Is using AF_PACKET not work?

> +#ifdef HAVE_TPACKET_V3
> +        if (!tso) {
> +            sll.sll_hatype = 0;
> +            sll.sll_pkttype = 0;
> +            sll.sll_halen = 0;
> +        }
> +#endif
>          sll.sll_ifindex = ifindex;
> -        sll.sll_protocol = htons(ETH_P_ALL);
> +        sll.sll_protocol = (OVS_FORCE ovs_be16) htons(ETH_P_ALL);
>          if (bind(rx->fd, (struct sockaddr *) &sll, sizeof sll) < 0) {
>              error = errno;
>              VLOG_ERR("%s: failed to bind raw socket (%s)",
> @@ -1178,6 +1343,19 @@ netdev_linux_rxq_destruct(struct netdev_rxq *rxq_)
>      int i;
>
>      if (!rx->is_tap) {
> +#ifdef HAVE_TPACKET_V3
> +        if (!userspace_tso_enabled()) {
> +            struct netdev_linux *netdev = netdev_linux_cast(rx->up.netdev);
> +
> +            if (netdev->tp_rx_ring) {
> +                munmap(netdev->tp_rx_ring->mm_space,
> +                       2 * netdev->tp_rx_ring->mm_len);
> +                free(netdev->tp_rx_ring->rd);
> +                free(netdev->tp_tx_ring->rd);
> +            }
> +        }
> +#endif
> +
>          close(rx->fd);
>      }
>
> @@ -1220,8 +1398,8 @@ auxdata_has_vlan_tci(const struct tpacket_auxdata *aux)
>   * It also used recvmmsg to reduce multiple syscalls overhead;
>   */
>  static int
> -netdev_linux_batch_rxq_recv_sock(struct netdev_rxq_linux *rx, int mtu,
> -                                 struct dp_packet_batch *batch)
> +netdev_linux_batch_rxq_recv_sock(struct netdev_rxq_linux *rx, bool tso,
> +                                 int mtu, struct dp_packet_batch *batch)
>  {

I think this is unrelated changes.
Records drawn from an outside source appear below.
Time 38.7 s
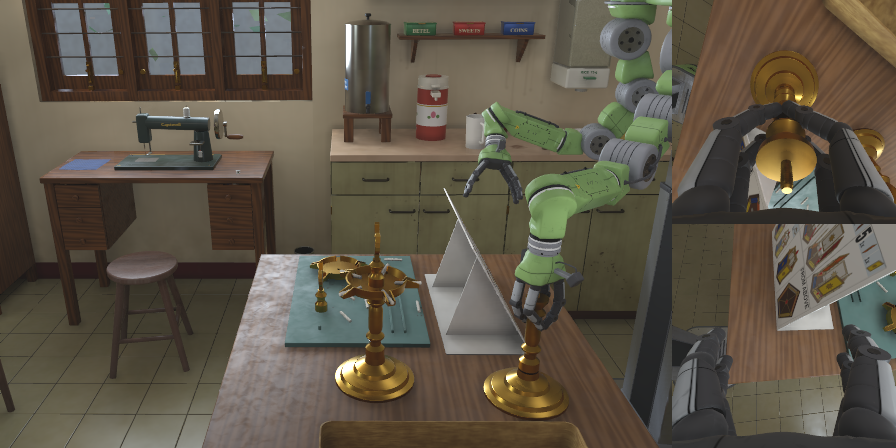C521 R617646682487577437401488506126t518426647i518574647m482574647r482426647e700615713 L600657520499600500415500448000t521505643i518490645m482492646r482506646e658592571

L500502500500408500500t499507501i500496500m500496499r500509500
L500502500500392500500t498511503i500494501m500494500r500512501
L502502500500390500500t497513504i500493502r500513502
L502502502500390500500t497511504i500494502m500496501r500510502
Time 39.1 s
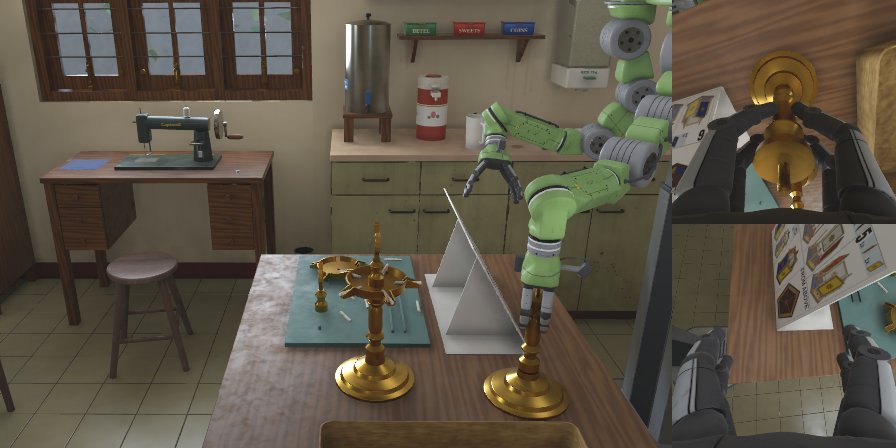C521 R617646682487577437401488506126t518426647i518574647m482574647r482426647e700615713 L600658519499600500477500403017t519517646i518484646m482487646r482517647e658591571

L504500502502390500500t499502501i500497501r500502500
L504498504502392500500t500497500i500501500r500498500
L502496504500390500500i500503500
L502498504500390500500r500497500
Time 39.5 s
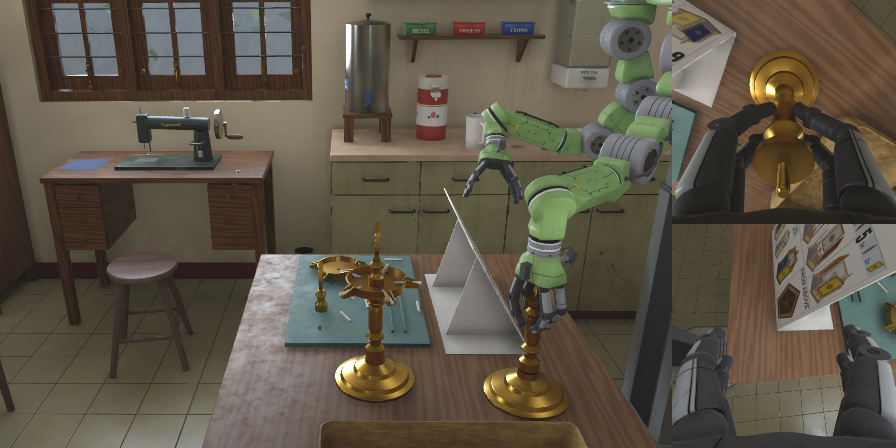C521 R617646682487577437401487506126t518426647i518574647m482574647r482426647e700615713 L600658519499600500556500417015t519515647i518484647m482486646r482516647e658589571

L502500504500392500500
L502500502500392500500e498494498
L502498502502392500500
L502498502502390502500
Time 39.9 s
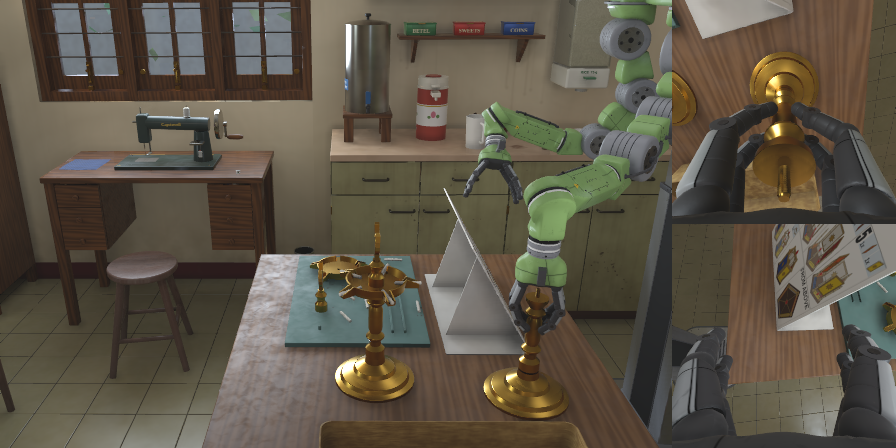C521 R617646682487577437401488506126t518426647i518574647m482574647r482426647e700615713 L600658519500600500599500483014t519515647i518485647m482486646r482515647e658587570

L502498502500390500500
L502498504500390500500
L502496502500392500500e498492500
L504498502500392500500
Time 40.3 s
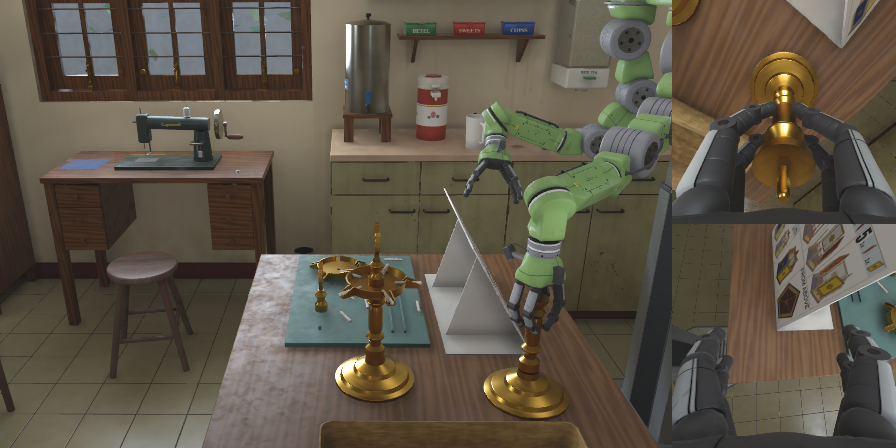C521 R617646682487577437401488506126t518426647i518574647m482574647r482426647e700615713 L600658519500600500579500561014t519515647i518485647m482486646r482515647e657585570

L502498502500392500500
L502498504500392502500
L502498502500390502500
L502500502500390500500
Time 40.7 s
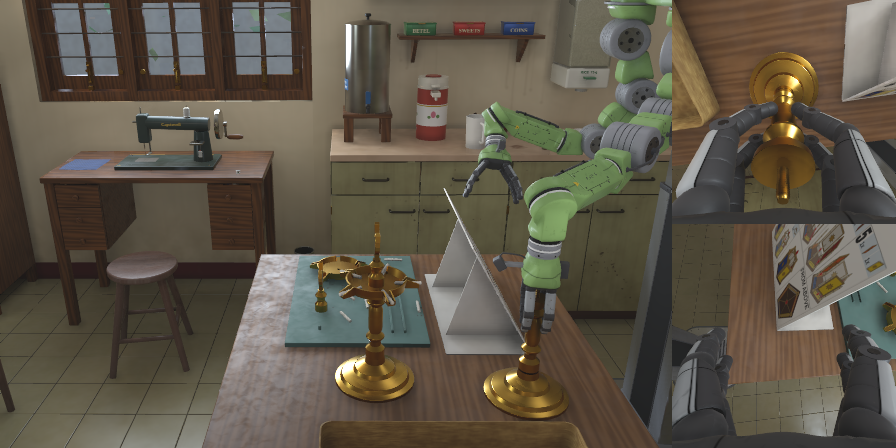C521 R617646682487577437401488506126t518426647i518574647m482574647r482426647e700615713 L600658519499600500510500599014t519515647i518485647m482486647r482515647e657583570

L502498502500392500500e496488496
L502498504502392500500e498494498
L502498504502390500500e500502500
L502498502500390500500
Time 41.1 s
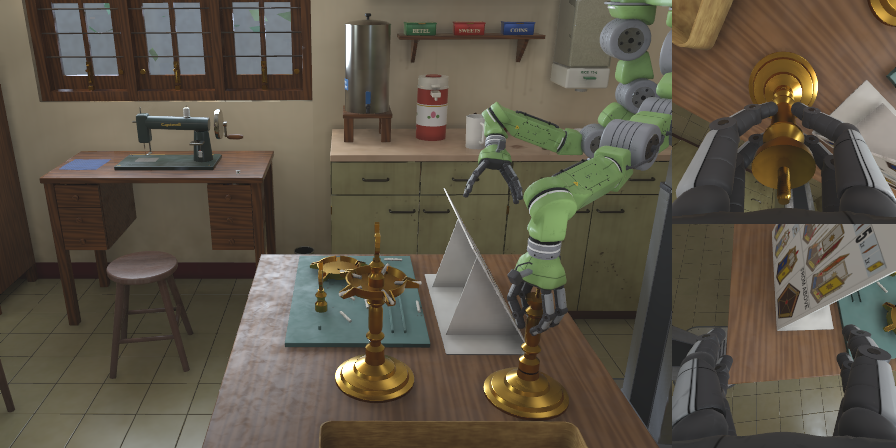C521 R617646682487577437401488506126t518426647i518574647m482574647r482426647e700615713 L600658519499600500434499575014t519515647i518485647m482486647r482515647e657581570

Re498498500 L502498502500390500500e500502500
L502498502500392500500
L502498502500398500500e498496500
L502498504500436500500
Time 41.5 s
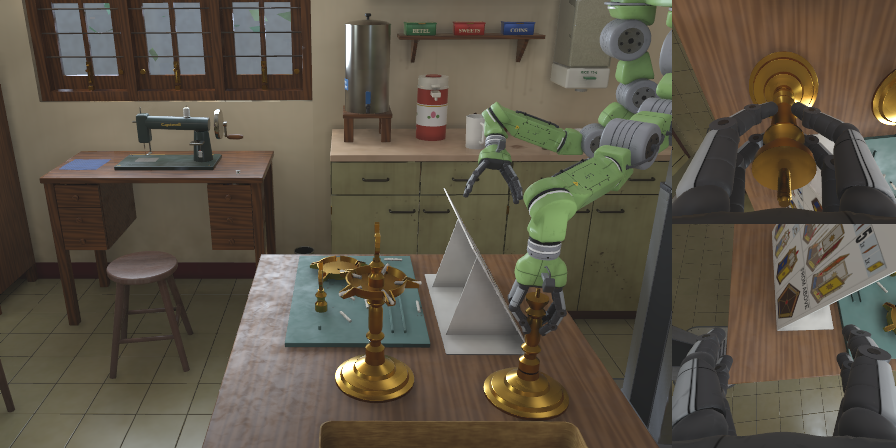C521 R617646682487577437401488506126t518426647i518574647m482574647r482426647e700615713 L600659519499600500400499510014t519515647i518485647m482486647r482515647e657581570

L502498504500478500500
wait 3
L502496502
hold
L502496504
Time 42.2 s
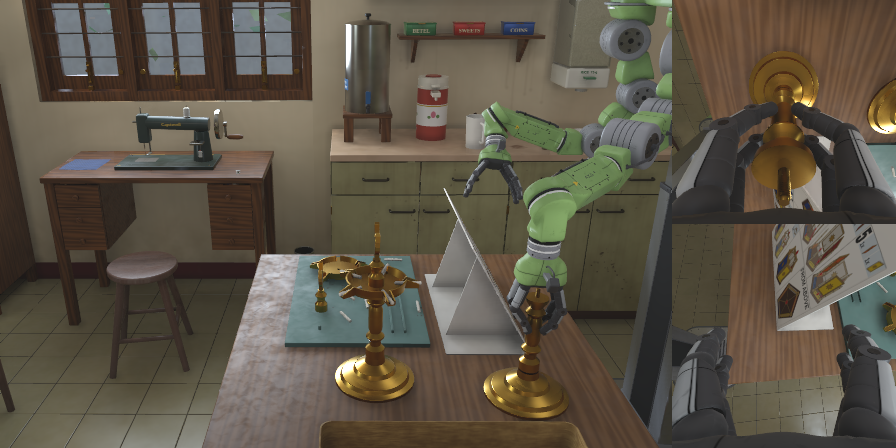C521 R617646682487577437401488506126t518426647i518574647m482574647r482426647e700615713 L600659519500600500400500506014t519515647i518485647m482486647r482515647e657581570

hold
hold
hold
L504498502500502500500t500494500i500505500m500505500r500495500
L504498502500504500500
We can call userspace_tso_enable()
in the function instead of passing extra argument.

>      int iovlen;
>      size_t std_len;
> @@ -1237,7 +1415,7 @@ netdev_linux_batch_rxq_recv_sock(struct netdev_rxq_linux *rx, int mtu,
>      struct dp_packet *buffers[NETDEV_MAX_BURST];
>      int i;
>
> -    if (userspace_tso_enabled()) {
> +    if (tso) {
I think this is unrelated changes.

>          /* Use the buffer from the allocated packet below to receive MTU
>           * sized packets and an aux_buf for extra TSO data. */
>          iovlen = IOV_TSO_SIZE;
> @@ -1368,7 +1546,7 @@ netdev_linux_batch_rxq_recv_sock(struct netdev_rxq_linux *rx, int mtu,
>   * packets are added into *batch. The return value is 0 or errno.
>   */
>  static int
> -netdev_linux_batch_rxq_recv_tap(struct netdev_rxq_linux *rx, int mtu,
> +netdev_linux_batch_rxq_recv_tap(struct netdev_rxq_linux *rx, bool tso, int mtu,
>                                  struct dp_packet_batch *batch)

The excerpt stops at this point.